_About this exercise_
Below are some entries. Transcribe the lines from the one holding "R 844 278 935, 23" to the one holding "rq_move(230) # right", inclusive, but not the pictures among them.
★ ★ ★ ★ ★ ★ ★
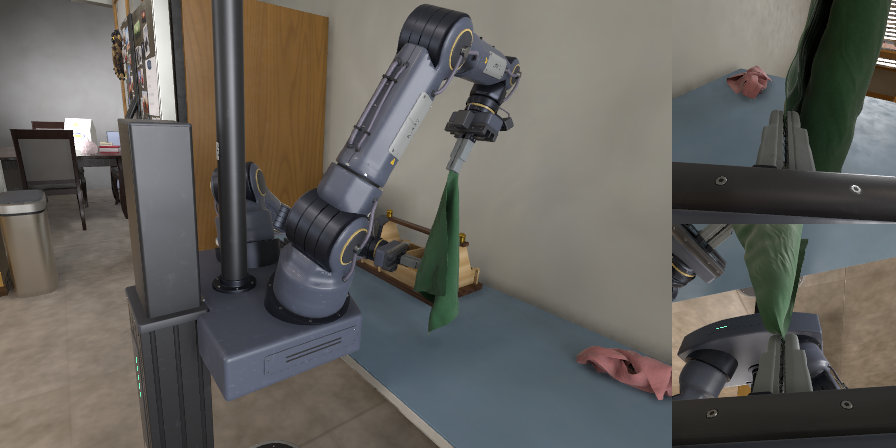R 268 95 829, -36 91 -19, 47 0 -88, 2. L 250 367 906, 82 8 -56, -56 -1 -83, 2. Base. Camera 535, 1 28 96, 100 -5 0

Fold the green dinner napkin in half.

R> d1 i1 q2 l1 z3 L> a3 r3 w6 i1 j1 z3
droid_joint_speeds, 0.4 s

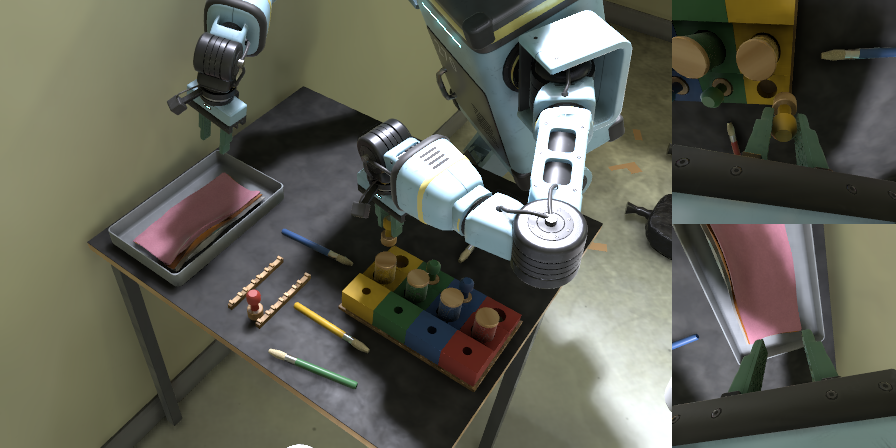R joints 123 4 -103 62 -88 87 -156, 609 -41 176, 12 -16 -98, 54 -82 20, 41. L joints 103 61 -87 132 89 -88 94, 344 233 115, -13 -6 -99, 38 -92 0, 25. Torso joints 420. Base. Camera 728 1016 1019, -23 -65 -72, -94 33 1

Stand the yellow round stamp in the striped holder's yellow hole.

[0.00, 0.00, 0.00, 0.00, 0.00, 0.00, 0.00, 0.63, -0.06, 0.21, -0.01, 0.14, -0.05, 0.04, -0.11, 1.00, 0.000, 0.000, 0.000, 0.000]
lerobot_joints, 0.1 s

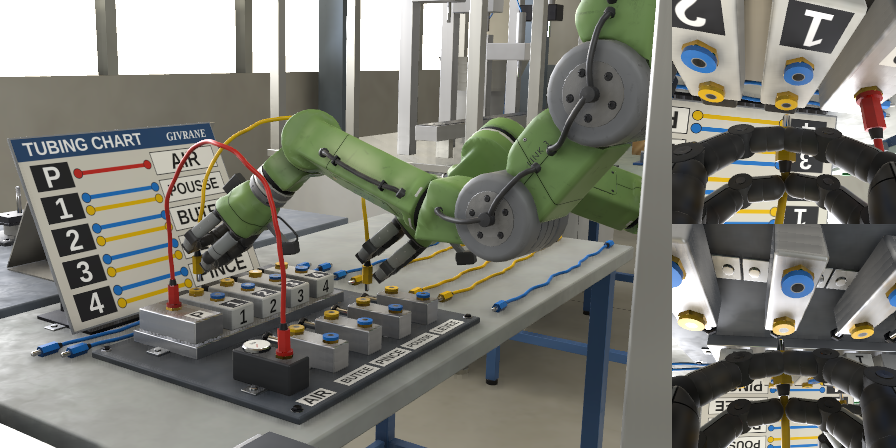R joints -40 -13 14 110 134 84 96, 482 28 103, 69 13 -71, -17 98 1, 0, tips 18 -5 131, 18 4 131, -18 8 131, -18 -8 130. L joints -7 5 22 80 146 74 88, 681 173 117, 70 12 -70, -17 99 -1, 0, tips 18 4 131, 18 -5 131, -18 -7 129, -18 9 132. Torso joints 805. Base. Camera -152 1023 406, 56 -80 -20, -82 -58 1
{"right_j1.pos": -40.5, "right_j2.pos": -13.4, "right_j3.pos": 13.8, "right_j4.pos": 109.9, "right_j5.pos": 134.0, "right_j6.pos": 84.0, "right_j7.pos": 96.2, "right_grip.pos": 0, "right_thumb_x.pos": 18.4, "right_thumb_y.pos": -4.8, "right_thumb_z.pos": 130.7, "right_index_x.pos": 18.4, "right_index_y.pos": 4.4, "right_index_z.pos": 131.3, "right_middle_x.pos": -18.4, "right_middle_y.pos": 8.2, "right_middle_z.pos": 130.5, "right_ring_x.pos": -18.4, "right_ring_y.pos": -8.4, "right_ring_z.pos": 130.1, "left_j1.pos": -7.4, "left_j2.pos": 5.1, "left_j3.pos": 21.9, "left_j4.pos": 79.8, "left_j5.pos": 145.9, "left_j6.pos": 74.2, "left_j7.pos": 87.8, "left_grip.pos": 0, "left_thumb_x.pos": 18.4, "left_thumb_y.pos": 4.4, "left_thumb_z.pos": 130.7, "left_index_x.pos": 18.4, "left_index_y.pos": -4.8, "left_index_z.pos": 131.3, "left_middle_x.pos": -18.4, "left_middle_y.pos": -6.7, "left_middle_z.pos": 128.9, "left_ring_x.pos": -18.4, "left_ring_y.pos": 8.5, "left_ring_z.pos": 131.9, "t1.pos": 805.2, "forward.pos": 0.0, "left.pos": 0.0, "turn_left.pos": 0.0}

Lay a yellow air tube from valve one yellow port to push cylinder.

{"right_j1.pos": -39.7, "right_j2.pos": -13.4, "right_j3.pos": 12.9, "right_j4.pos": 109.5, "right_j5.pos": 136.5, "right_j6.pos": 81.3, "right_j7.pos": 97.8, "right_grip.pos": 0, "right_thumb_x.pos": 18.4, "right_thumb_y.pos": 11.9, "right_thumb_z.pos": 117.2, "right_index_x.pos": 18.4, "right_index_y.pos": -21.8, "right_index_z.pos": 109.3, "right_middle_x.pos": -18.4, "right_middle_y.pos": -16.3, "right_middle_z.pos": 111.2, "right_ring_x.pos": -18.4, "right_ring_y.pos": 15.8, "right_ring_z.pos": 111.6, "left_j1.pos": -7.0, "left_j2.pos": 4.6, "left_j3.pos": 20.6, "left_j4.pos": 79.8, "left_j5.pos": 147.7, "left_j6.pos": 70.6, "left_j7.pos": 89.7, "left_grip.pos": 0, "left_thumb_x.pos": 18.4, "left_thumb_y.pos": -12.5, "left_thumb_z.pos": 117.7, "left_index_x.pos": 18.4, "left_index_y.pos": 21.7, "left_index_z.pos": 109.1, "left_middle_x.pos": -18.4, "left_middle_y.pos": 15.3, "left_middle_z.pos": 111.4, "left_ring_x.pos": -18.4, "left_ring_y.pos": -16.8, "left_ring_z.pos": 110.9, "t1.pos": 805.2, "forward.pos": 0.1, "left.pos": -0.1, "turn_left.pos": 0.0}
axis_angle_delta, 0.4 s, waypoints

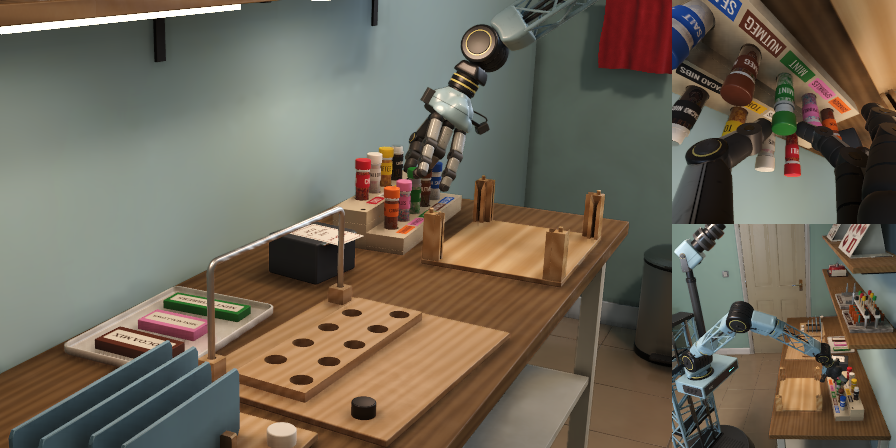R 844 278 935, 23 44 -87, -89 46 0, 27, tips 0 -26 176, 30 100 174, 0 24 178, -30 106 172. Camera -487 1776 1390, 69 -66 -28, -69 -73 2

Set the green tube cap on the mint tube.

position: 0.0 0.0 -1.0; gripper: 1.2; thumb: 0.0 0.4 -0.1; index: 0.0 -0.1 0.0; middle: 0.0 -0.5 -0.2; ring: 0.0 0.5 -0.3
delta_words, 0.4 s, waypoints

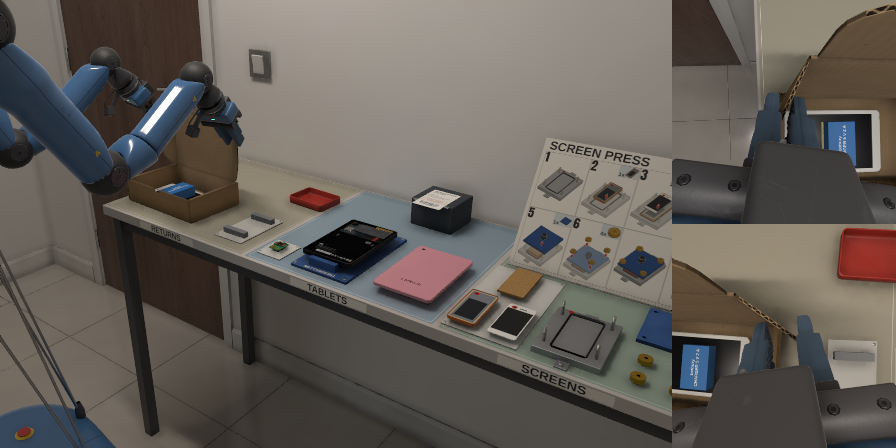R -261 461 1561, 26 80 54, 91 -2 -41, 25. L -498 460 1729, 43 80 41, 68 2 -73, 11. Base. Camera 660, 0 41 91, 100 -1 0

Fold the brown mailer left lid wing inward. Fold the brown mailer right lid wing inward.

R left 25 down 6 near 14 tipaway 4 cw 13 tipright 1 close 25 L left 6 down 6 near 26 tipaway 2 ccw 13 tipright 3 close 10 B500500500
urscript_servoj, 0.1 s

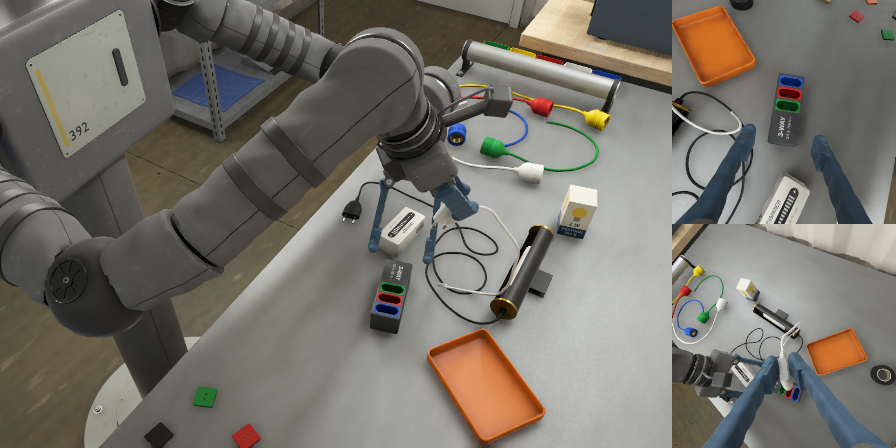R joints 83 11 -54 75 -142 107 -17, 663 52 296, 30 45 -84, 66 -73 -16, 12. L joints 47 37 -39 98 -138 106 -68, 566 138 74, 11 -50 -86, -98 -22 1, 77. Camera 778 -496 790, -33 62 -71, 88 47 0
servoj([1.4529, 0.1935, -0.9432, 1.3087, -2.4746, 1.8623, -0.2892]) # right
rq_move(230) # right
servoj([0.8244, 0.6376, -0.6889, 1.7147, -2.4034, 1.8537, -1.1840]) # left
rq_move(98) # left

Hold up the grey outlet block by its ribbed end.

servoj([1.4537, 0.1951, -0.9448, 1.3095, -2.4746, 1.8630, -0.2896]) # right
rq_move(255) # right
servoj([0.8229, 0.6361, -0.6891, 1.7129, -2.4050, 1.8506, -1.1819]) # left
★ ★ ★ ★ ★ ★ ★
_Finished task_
R 844 278 935, 23 44 -87, -89 46 0, 27, tips 0 -26 176, 30 100 174, 0 24 178, -30 106 172. Camera -487 1776 1390, 69 -66 -28, -69 -73 2

Set the green tube cap on the mint tube.

position: 0.0 0.0 -1.0; gripper: 1.2; thumb: 0.0 0.4 -0.1; index: 0.0 -0.1 0.0; middle: 0.0 -0.5 -0.2; ring: 0.0 0.5 -0.3
delta_words, 0.4 s, waypoints

R -261 461 1561, 26 80 54, 91 -2 -41, 25. L -498 460 1729, 43 80 41, 68 2 -73, 11. Base. Camera 660, 0 41 91, 100 -1 0

Fold the brown mailer left lid wing inward. Fold the brown mailer right lid wing inward.

R left 25 down 6 near 14 tipaway 4 cw 13 tipright 1 close 25 L left 6 down 6 near 26 tipaway 2 ccw 13 tipright 3 close 10 B500500500
urscript_servoj, 0.1 s

R joints 83 11 -54 75 -142 107 -17, 663 52 296, 30 45 -84, 66 -73 -16, 12. L joints 47 37 -39 98 -138 106 -68, 566 138 74, 11 -50 -86, -98 -22 1, 77. Camera 778 -496 790, -33 62 -71, 88 47 0
servoj([1.4529, 0.1935, -0.9432, 1.3087, -2.4746, 1.8623, -0.2892]) # right
rq_move(230) # right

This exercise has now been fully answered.